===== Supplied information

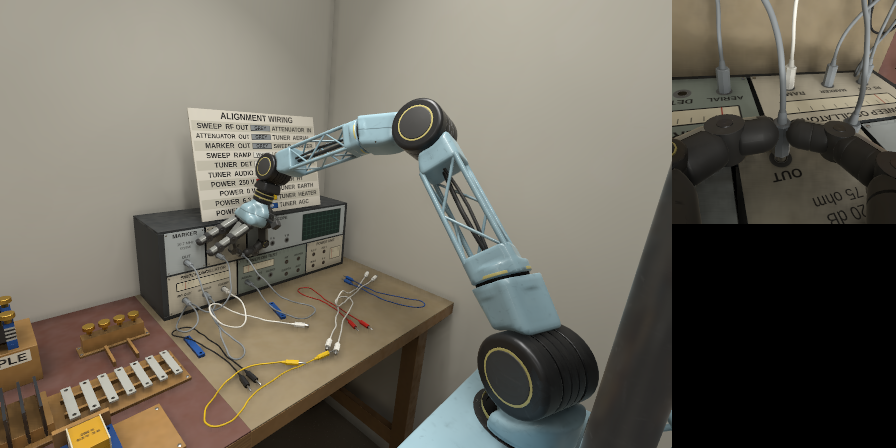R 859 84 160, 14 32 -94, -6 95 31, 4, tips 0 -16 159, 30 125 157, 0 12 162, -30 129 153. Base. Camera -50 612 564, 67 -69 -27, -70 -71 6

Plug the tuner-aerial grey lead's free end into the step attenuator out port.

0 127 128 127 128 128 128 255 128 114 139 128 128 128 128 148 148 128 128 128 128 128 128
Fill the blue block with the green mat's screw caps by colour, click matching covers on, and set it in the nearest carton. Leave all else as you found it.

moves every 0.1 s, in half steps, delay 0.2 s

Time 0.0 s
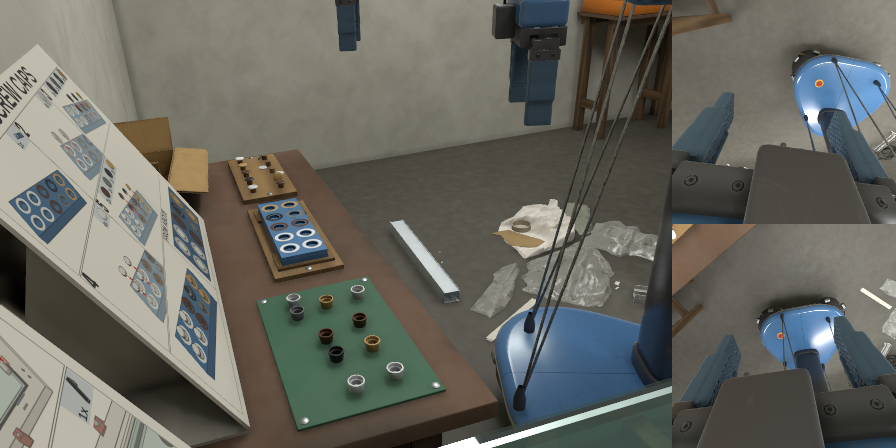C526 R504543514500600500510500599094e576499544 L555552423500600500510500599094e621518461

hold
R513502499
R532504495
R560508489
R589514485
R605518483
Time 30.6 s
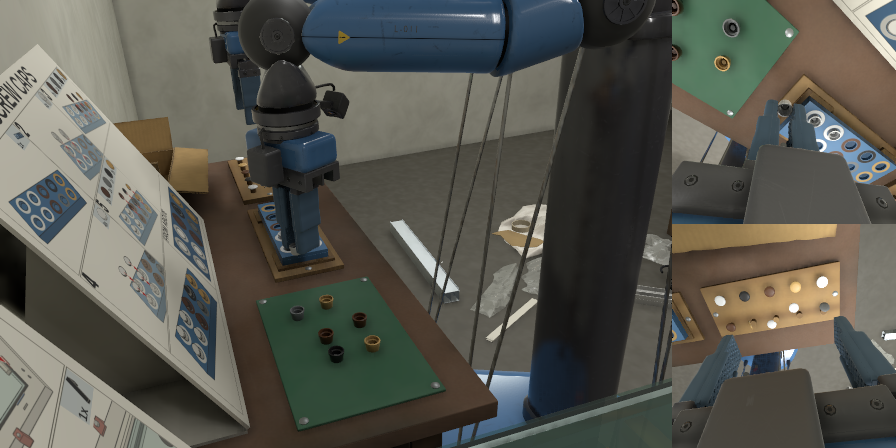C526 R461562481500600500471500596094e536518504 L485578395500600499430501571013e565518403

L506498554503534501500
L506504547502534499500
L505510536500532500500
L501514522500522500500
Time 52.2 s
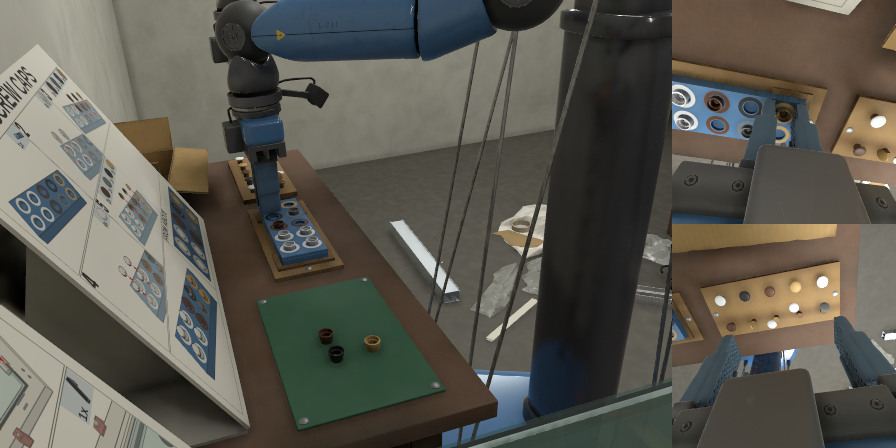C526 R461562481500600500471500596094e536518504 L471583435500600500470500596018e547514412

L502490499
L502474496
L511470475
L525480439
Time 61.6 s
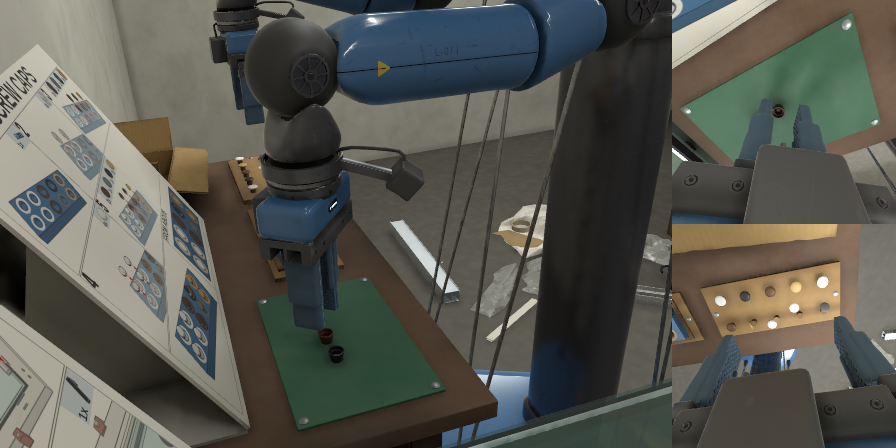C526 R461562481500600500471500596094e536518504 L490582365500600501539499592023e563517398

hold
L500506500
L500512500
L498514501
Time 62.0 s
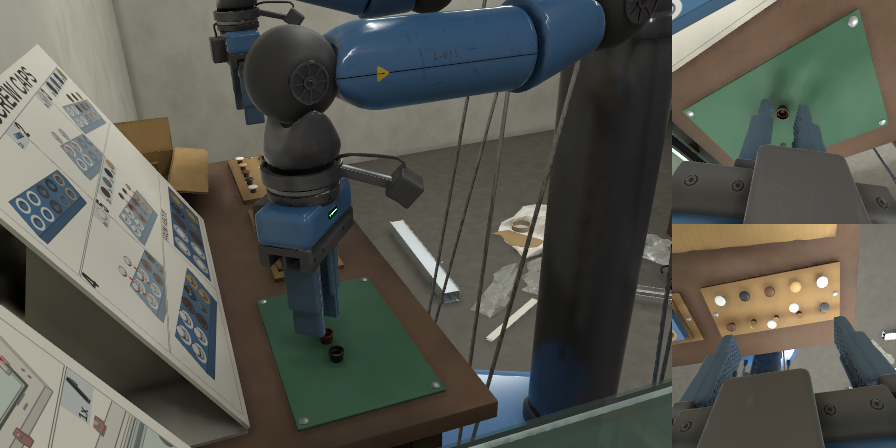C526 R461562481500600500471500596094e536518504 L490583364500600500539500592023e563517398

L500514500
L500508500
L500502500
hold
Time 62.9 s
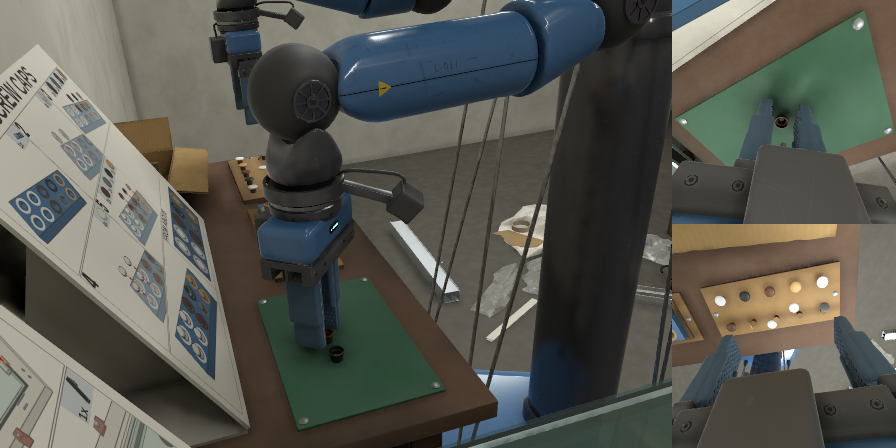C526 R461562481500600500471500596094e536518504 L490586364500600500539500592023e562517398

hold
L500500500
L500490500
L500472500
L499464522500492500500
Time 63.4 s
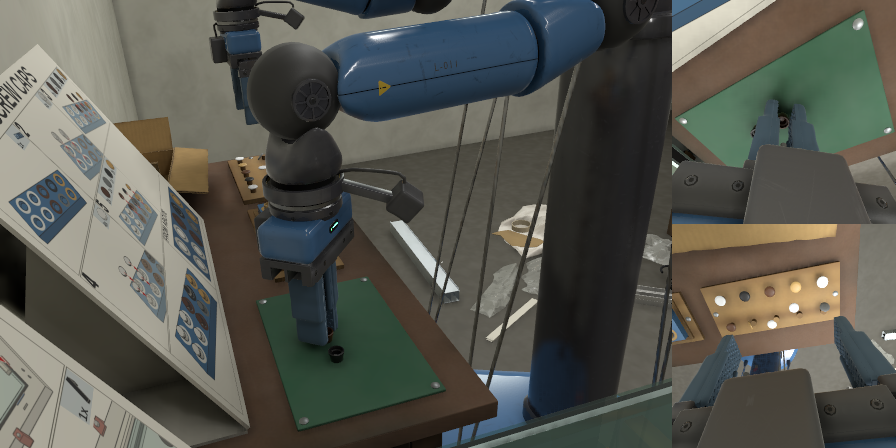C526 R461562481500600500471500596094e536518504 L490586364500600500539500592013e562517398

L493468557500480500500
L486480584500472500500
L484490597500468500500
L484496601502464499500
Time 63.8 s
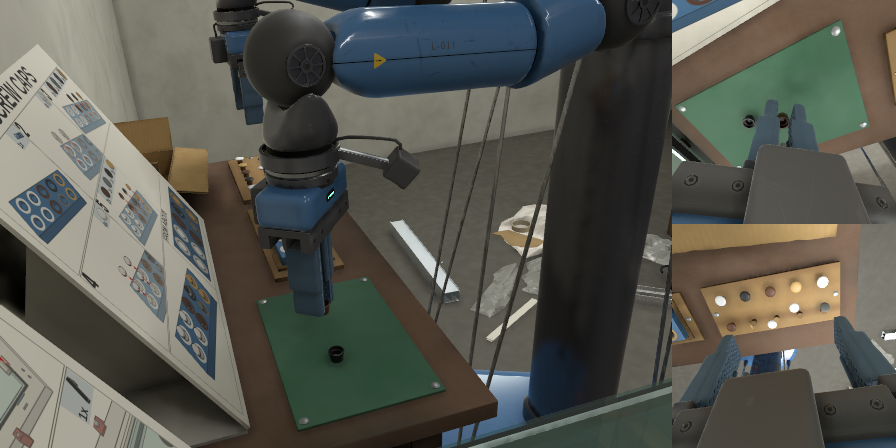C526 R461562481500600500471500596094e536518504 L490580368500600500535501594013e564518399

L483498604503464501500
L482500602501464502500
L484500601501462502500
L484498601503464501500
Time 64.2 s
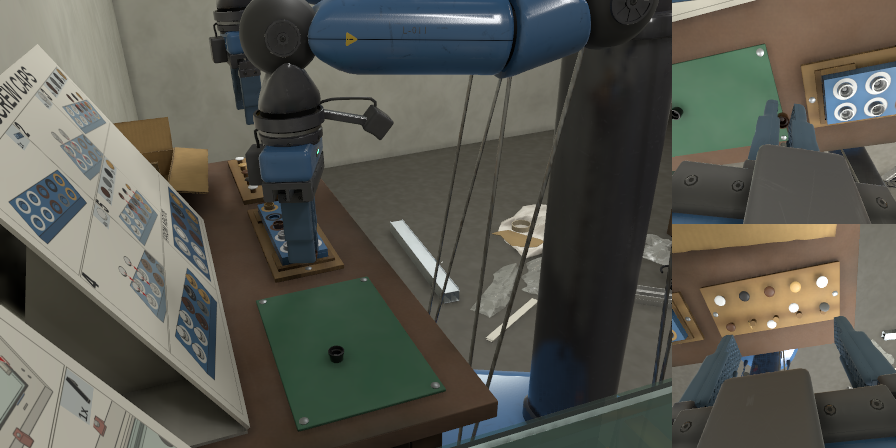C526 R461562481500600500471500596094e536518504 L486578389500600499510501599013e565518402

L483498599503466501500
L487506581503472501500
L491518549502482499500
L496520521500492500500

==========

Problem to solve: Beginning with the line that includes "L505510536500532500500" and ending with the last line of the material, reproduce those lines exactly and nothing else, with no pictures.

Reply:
L505510536500532500500
L501514522500522500500
Time 52.2 s
C526 R461562481500600500471500596094e536518504 L471583435500600500470500596018e547514412

L502490499
L502474496
L511470475
L525480439
Time 61.6 s
C526 R461562481500600500471500596094e536518504 L490582365500600501539499592023e563517398

hold
L500506500
L500512500
L498514501
Time 62.0 s
C526 R461562481500600500471500596094e536518504 L490583364500600500539500592023e563517398

L500514500
L500508500
L500502500
hold
Time 62.9 s
C526 R461562481500600500471500596094e536518504 L490586364500600500539500592023e562517398

hold
L500500500
L500490500
L500472500
L499464522500492500500
Time 63.4 s
C526 R461562481500600500471500596094e536518504 L490586364500600500539500592013e562517398

L493468557500480500500
L486480584500472500500
L484490597500468500500
L484496601502464499500
Time 63.8 s
C526 R461562481500600500471500596094e536518504 L490580368500600500535501594013e564518399

L483498604503464501500
L482500602501464502500
L484500601501462502500
L484498601503464501500
Time 64.2 s
C526 R461562481500600500471500596094e536518504 L486578389500600499510501599013e565518402

L483498599503466501500
L487506581503472501500
L491518549502482499500
L496520521500492500500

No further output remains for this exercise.